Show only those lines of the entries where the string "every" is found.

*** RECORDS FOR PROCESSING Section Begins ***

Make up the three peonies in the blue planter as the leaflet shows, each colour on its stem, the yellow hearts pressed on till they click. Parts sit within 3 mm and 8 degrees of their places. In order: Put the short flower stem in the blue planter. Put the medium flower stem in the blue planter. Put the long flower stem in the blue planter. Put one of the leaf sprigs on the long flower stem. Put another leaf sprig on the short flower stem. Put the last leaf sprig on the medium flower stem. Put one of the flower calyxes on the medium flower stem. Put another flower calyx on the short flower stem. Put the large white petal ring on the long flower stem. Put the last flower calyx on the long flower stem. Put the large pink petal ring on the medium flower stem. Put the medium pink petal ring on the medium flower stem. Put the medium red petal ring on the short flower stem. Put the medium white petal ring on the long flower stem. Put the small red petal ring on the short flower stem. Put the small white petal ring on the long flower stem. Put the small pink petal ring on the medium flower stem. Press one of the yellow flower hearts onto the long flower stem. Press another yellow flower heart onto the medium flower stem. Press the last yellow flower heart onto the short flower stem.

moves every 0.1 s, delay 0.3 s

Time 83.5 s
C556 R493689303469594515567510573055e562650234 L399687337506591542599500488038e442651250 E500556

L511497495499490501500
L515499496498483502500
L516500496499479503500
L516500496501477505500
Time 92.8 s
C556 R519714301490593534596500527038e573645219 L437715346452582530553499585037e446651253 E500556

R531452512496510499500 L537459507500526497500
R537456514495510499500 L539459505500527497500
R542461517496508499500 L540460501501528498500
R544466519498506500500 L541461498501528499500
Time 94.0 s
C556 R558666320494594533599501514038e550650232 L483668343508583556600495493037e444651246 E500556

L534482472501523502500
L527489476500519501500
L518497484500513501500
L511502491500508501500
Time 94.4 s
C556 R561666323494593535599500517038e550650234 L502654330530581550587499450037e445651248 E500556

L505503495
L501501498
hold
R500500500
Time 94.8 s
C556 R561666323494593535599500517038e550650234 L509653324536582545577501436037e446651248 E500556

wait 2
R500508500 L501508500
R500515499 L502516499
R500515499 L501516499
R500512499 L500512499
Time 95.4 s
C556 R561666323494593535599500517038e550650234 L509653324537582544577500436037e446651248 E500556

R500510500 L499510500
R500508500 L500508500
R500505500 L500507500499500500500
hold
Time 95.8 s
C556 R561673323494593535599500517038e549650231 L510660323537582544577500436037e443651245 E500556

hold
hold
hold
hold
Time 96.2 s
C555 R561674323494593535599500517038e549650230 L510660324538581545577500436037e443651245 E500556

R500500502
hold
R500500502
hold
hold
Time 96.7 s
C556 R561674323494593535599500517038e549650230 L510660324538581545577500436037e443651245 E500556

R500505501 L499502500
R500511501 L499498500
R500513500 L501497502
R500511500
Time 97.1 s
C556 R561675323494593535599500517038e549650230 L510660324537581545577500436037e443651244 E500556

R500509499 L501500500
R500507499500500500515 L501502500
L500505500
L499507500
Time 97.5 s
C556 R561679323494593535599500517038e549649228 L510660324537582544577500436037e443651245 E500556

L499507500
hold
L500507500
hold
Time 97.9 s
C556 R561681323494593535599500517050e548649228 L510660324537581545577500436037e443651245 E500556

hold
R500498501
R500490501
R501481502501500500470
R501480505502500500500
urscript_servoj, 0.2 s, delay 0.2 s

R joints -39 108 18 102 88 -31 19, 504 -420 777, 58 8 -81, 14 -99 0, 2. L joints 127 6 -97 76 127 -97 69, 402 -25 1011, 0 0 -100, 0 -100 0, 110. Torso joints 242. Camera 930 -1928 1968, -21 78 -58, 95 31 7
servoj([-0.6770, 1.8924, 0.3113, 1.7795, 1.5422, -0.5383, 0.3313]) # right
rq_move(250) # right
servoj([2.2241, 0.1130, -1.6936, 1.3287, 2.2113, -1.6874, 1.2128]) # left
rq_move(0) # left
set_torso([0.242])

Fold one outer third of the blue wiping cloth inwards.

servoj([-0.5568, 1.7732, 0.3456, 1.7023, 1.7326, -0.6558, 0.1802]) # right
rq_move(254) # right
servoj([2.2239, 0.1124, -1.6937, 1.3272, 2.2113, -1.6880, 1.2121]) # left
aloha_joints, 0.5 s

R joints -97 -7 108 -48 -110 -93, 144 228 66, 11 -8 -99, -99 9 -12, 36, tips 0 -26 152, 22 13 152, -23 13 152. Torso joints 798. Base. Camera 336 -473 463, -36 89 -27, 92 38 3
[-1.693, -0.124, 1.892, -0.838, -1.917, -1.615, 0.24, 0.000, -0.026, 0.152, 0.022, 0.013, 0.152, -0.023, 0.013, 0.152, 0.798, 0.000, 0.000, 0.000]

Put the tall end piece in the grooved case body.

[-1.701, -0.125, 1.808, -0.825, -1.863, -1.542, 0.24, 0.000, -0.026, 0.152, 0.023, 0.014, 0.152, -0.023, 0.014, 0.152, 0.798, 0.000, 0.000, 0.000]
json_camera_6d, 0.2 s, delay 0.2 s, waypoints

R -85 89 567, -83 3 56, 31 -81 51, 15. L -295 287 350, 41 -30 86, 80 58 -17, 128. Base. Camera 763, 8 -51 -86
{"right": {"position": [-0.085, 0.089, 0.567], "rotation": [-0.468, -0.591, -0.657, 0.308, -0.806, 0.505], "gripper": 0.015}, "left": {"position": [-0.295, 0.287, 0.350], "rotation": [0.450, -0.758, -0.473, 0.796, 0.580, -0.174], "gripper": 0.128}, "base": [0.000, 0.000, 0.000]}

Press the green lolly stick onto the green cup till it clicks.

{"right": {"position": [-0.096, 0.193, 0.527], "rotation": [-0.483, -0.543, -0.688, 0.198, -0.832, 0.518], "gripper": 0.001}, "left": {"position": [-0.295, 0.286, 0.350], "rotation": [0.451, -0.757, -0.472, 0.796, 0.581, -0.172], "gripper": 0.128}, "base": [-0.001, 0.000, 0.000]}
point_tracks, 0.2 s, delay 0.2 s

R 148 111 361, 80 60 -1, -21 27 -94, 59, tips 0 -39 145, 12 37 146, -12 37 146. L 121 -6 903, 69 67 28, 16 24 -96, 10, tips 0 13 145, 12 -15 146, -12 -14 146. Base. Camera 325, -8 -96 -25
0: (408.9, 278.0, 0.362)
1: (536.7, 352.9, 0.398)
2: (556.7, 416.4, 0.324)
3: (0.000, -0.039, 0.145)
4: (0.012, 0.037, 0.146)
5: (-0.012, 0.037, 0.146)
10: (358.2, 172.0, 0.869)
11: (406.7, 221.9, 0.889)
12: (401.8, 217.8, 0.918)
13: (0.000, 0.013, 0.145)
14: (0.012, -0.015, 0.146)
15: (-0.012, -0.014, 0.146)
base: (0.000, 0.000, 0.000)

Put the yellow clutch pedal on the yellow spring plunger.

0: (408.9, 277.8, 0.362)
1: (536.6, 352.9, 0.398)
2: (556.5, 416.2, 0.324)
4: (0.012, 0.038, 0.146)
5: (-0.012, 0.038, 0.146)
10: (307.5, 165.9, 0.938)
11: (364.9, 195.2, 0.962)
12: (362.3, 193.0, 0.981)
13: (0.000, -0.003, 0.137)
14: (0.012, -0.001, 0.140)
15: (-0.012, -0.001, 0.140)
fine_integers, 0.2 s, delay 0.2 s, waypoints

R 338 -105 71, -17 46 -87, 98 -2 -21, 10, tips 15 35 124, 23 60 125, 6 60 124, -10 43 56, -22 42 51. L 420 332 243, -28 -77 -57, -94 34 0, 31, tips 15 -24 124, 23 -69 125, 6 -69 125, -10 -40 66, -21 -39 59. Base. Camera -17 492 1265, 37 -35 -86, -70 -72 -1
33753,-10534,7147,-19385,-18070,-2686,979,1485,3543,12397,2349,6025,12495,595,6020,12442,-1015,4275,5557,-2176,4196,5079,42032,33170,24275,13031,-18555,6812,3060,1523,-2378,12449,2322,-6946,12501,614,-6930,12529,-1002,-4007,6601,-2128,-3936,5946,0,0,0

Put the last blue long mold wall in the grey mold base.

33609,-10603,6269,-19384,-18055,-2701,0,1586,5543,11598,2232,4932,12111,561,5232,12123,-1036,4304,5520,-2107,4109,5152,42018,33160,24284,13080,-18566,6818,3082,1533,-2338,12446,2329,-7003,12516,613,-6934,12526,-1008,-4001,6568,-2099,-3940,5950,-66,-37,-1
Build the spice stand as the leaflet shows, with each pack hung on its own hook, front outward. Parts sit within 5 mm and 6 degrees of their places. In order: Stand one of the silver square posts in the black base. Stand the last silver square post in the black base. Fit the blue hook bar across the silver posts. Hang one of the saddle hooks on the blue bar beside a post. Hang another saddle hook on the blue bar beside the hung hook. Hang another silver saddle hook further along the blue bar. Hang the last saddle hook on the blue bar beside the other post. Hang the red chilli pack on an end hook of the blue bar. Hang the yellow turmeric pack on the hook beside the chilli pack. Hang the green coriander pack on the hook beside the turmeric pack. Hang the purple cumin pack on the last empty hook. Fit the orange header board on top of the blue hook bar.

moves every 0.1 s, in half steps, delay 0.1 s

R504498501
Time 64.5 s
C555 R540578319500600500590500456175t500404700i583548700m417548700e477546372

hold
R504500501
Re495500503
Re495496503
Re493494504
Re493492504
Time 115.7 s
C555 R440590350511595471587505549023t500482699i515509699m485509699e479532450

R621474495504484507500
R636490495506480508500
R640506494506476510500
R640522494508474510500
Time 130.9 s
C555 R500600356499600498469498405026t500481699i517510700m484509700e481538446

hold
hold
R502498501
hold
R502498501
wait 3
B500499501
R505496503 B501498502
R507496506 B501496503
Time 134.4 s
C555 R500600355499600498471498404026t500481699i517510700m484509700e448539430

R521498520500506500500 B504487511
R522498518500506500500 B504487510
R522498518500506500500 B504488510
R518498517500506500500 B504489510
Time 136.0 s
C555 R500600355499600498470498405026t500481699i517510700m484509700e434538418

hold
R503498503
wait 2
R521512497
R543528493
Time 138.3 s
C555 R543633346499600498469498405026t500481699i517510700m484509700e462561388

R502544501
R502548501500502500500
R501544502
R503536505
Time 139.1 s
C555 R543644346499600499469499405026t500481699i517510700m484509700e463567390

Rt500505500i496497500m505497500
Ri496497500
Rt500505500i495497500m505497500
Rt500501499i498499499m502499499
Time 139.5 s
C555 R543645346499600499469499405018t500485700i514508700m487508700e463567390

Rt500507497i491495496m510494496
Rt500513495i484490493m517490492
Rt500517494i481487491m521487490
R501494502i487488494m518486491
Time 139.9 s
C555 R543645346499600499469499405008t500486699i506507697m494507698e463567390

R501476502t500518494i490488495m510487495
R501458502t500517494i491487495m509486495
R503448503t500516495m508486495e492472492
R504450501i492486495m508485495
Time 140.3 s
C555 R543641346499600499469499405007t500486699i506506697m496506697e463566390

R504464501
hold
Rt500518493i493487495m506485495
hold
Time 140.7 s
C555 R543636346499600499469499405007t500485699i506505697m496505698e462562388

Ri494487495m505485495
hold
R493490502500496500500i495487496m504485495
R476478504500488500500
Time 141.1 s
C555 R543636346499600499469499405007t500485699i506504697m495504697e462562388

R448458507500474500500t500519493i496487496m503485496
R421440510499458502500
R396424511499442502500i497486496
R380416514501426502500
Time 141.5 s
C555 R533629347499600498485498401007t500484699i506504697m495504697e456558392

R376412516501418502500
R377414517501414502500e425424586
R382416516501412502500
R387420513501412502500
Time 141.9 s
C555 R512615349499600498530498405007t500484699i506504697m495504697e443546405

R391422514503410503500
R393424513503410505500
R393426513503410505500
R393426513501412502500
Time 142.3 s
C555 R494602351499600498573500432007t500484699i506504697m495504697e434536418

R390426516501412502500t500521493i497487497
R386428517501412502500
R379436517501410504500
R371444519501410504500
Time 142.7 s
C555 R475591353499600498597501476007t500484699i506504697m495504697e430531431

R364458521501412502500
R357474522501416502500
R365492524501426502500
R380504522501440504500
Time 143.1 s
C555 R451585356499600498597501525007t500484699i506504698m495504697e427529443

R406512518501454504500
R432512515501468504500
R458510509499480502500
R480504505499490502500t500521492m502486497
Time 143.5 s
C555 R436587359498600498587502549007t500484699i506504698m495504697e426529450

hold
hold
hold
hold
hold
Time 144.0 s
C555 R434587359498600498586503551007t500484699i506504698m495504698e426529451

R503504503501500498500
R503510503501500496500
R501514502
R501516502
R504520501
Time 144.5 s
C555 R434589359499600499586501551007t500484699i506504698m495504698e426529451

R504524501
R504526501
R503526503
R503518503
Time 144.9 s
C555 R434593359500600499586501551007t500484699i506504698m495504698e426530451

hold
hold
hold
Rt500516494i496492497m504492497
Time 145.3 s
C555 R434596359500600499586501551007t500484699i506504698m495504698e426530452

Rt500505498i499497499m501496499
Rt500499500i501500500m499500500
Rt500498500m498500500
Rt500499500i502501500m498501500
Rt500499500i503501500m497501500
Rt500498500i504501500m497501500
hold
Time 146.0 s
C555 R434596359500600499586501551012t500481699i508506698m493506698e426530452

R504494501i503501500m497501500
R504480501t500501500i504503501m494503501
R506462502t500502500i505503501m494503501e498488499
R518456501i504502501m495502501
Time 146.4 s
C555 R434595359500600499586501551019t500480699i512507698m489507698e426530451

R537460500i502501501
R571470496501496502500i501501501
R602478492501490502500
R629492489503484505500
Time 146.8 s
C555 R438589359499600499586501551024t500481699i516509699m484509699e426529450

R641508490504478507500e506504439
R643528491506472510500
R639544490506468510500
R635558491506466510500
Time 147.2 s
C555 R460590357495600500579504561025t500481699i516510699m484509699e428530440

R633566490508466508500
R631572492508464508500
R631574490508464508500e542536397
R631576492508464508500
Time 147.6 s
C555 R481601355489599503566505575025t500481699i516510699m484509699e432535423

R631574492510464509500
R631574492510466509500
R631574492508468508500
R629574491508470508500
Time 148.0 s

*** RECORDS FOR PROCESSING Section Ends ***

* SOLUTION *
moves every 0.1 s, delay 0.3 s
moves every 0.1 s, in half steps, delay 0.1 s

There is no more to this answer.